Fiji Airways lives or dies on the strength of the country’s tourism industry. The airline carries almost 70 per cent of all visitor arrivals and the tourism industry is booming. “We are about 12 months ahead of schedule in our tourism industry recovery,” according to Brent Hill, chief executive of Tourism Fiji.

“As well as more tourists, the average spend per visitor is up, now about $F3500 ($2420). That success is largely due to the preparations we made during the pandemic. In its aftermath airlines were struggling with bags being lost, there was carnage in European airports and all that craziness played well for us. We worked hard to ensure a smooth visitor experience, and then of course there’s the natural Fijian happiness that comes through. All of those combine to deliver a holiday experience that people are looking for right now.”

The boom in tourist numbers has also caused a few problems. Flights that arrive simultaneously at Nadi International Airport are causing a bottleneck at immigration processing.

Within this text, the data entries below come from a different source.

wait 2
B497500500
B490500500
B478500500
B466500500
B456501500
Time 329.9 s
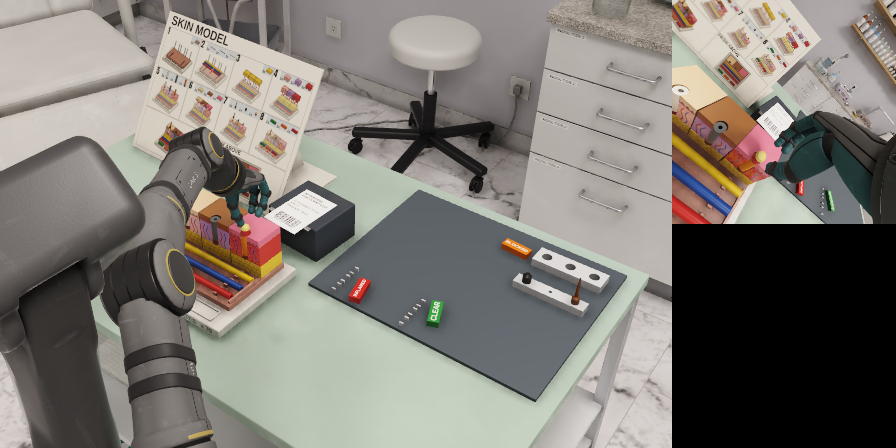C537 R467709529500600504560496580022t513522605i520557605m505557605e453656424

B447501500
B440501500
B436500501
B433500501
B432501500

“There’s a lot of work to be done at the airport,” says Viljoen. “Viliame Gavoka, the minister responsible, is across all the details and they’ve just appointed a new CEO with the priority to sort out transit and just generally enhance the facilities for what we call below the wing services.”

There is also a scarcity of hotel rooms. Resorts are reporting close to 100 per cent occupancy, in mid-August, well outside school holiday periods when demand peaks.

“We’re starting to see a construction boom happening in Fiji to address that,” says Hill. “I don’t think we’ll continue to witness the spectacular year-on-year growth we’re seeing right now but we want to maintain the current level until we have new accommodation that can soak up the extra demand. What it means for Fiji is incredible. You can see and feel the buzz.”

Hill isn’t shy when asked why tourists have been so quick to return. “It’s the sun, the sand, the islands and the beautiful environment, and of course the Fijian people are the real trump card, just the warmth and the friendliness that the Fijians extend to visitors. Our theme is ‘where happiness comes naturally’ and now, with lots of stress in the world it’s a good fit. Who doesn’t want to feel relaxed and happy?”